9 Quasi-Contracts (Implied-in-law Contracts) The equitable doctrine of quasi-contract, also called implied-in-law contract, allows a court to award monetary damages to a plaintiff for providing work or services to a defendant even though no actual contract existed between the parties. Recovery is generally based on the reasonable value of the services received by the defendant. The doctrine of quasi-contract is intended to prevent unjust enrichment and unjust detriment. It does not apply where there is an enforceable contract between the parties. A quasi-contract is imposed where: 1.One person confers a benefit on another who retains the benefit, and 2.It would be unjust not to require that person to pay for the benefit received. See Powell v. Thompson Powell Case (pp. 250-251)

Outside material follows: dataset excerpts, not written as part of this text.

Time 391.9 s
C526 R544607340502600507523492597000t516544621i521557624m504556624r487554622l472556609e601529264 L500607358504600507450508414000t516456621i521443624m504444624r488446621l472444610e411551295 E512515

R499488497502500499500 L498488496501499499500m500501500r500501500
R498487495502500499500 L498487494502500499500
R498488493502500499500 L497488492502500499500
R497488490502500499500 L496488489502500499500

10 Enforceability of Contracts Valid contract A valid contract meets all the essential elements to establish a contract, and as such is enforceable by (at least) one of the parties. Void contract A void contract has no legal effect. It is as if no contract had ever been created. If a contract is void, neither party is obligated to perform, and neither party can enforce the contract. For example, a contract to commit a crime is void. Voidable contract A voidable contract is one in which at least one party has the option to void his or her contractual obligations. If the contract is voided, both parties are released from their obligations under the contract. If the party with the option chooses to ratify the contract, both parties must fully perform their

11 Enforceability of Contracts Cont. Obligations. With certain exceptions, contracts may be voided by minors, insane persons, intoxicated persons, persons acting under duress or undue influence or fraud, and in cases involving mutual mistake. Unenforceable contract With an unenforceable contract, there is some legal defense to the enforcement of the contract. The parties may voluntarily perform a contract that is unenforceable.